3 Cancer Killing Breakthroughs you Should Know About

The field of oncology, the way cancer is diagnosed and treated, is getting revolutionized by many scientific breakthroughs.

Behind CVDs (cardiovascular diseases), cancer is the second leading cause of death globally, responsible for 1 in 6 deaths (8.8 million in 2015).

Cancer is still taking a heavy toll on life, but new therapies and treatment plans from gene editing to diagnosis by artificial intelligence are increasingly effective and survival rates are climbing.

Thanks to a successful harnessing of a sea of medical data produced over the last couple of centuries, cancer diagnosis and treatment is evolving considerably.

Whatever the origin of the research discipline involved, one of medicine’s most important goals is to better understand cancers in order to propose treatments that are more effective and better adapted to the profile of each patient and the specific type of cancer.

In an effort to keep you updated,

Here are 3 Recent Breakthroughs in Cancer Science:

1. Forcing Aggressive Brain Tumors to Stop Growing

Researchers at Stanford University School of Medicine have announced a new breakthrough in the fight against a specific type of brain tumors.

In a study, published this week in Nature, researchers report that, a group of deadly brain tumors (called high-grade gliomas), cease growing if a protein is absent or blocked.

In mice, these aggressive brain tumors stop growing and decrease in size if the signal of a molecule (called neuroligin-3) is interrupted.

These new findings built on prior research by the team of Dr. Michelle Monje, an assistant professor of neurology, who, in 2015, showed how brain tumor growth is stimulated by the neuroligin-3 protein.

“The findings suggest that interrupting the neuroligin-3 signal,” said Dr. Monje in a press release, “could be a helpful strategy for controlling high-grade gliomas in human patients.”

2. Restoring Structural Normalcy of Breast Cancer Protein

Triple negative breast cancer, accounting for 15 to 20 percent of all breast cancers, is a very aggressive cancer against which oncologists have few therapeutic weapons.

TNBC, which is more aggressive than other types of breast cancers, is often linked to a hereditary predisposition, mutations in the BRCA1 protein that’s supposed to prevent tumor development.

Now, for the first time, scientists from Virginia Tech Carilion Research Institute have managed to determine the full architecture of the BRCA1 protein, paving the way for the restoration of its original tumor-fighting function.

Researchers, whose findings were published this week in Science Advances, could identify the site in the cell (dubbed a “modification hotspot”) where BRCA1 is marked to be destroyed.

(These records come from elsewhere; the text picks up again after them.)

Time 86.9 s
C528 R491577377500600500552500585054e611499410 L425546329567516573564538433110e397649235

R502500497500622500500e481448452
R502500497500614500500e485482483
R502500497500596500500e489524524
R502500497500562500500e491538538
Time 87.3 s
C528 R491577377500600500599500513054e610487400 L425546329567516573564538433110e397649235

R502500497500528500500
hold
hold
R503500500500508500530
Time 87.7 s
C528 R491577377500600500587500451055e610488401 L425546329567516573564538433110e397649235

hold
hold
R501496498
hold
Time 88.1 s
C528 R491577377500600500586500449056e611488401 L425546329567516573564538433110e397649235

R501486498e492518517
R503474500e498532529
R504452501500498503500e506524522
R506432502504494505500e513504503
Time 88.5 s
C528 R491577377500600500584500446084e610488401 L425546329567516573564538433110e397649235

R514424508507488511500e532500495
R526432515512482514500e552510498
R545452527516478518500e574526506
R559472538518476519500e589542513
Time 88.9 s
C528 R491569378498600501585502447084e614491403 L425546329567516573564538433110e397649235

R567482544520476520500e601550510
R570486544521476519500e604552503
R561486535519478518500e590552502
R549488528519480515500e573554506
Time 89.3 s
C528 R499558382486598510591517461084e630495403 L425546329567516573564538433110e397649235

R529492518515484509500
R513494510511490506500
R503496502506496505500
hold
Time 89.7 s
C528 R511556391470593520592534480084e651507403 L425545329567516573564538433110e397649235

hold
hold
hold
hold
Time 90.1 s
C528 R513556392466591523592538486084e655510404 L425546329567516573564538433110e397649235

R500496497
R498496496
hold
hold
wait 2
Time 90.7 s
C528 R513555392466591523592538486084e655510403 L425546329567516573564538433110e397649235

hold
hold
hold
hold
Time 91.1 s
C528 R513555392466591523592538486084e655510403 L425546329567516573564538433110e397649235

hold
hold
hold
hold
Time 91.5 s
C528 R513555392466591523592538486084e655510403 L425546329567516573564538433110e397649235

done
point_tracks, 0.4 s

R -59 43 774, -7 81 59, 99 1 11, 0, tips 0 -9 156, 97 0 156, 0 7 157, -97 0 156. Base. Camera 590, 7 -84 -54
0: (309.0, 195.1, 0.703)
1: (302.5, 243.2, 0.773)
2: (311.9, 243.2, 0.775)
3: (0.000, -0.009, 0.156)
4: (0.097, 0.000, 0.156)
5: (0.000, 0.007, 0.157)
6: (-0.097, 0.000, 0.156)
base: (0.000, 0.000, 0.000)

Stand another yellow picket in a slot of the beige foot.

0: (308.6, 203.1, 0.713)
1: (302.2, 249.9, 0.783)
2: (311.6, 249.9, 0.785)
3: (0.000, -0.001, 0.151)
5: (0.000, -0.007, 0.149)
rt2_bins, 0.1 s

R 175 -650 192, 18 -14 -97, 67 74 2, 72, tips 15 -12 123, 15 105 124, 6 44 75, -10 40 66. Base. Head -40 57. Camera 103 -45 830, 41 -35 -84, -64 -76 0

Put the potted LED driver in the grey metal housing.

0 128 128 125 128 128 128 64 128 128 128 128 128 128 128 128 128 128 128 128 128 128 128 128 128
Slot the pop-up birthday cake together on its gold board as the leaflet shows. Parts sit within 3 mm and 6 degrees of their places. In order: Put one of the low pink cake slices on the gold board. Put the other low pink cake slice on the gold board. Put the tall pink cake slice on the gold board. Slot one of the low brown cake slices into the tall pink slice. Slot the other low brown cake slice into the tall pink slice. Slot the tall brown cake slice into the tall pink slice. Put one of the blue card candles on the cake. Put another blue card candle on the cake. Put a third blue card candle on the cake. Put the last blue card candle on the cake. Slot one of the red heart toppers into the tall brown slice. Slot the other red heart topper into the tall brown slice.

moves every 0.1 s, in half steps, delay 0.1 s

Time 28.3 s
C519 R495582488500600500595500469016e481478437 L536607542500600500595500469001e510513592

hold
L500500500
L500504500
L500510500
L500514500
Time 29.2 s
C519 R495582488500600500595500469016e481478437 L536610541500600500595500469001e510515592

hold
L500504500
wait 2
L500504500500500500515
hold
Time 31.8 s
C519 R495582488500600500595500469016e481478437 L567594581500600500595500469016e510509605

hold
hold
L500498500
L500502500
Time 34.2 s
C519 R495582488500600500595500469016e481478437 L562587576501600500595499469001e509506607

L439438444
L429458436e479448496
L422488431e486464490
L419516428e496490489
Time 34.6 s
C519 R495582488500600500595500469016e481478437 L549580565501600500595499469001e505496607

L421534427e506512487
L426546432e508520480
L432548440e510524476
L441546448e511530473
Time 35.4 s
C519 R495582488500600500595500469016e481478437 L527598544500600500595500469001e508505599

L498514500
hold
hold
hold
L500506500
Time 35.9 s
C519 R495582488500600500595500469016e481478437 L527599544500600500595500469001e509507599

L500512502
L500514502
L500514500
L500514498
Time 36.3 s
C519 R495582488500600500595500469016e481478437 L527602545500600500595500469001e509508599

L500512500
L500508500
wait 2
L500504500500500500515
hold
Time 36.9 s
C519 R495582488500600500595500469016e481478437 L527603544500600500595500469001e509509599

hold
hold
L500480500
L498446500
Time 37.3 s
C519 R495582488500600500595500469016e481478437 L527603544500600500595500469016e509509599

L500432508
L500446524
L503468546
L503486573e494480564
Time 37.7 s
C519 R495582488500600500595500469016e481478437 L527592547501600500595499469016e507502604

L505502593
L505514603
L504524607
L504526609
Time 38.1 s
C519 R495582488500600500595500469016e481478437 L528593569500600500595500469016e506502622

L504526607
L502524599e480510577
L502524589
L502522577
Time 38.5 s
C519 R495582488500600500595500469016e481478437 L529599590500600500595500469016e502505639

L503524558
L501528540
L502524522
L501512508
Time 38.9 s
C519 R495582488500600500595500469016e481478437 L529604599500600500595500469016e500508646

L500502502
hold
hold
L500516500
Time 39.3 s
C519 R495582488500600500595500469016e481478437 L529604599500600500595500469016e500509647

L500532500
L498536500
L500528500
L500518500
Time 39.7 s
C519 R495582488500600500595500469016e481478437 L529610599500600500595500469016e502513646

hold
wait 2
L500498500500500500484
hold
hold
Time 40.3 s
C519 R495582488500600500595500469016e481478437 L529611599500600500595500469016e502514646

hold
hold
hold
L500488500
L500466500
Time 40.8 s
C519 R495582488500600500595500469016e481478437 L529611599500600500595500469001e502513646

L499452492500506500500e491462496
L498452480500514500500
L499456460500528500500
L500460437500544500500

“The hotspot region on mutated BRCA1 renders the protein more vulnerable to cellular degradation. We found that we could remove the signaling tag in the BRCA1 hotspot and make the protein look perfectly normal,” the researchers noted.

Looking normal doesn’t necessarily mean the restored protein has regained its normal behavior, and the VTCRI research team is now investigating further.

3. “Labyrinth Chip” to Isolate Cancer Stem Cells

Put very generally, cancer develops from an abnormal cell that proliferates anarchically and forms a tumor. After a while, the tumor will run out of space and oxygen and will thus send cancerous cells into the bloodstream looking for other places to form secondary tumors (metastases).

But it’s hard to detect tumor stem cells, which are sometimes accounting for one in a billion blood cells, and are known to be very aggressive and drug-resistant.

Researchers at University of Michigan took inspiration from the Greek Labyrinth and built a maze-like chip etched with fluid channels to capture tumor cells.

By separating out blood samples containing tumor stem cells for analysis, the new chip would help doctors monitor cancer development, flag marauding cancerous cells, and personalize treatments for patients.

The “hydrodynamic maze” is already tested in a breast cancer clinical trial.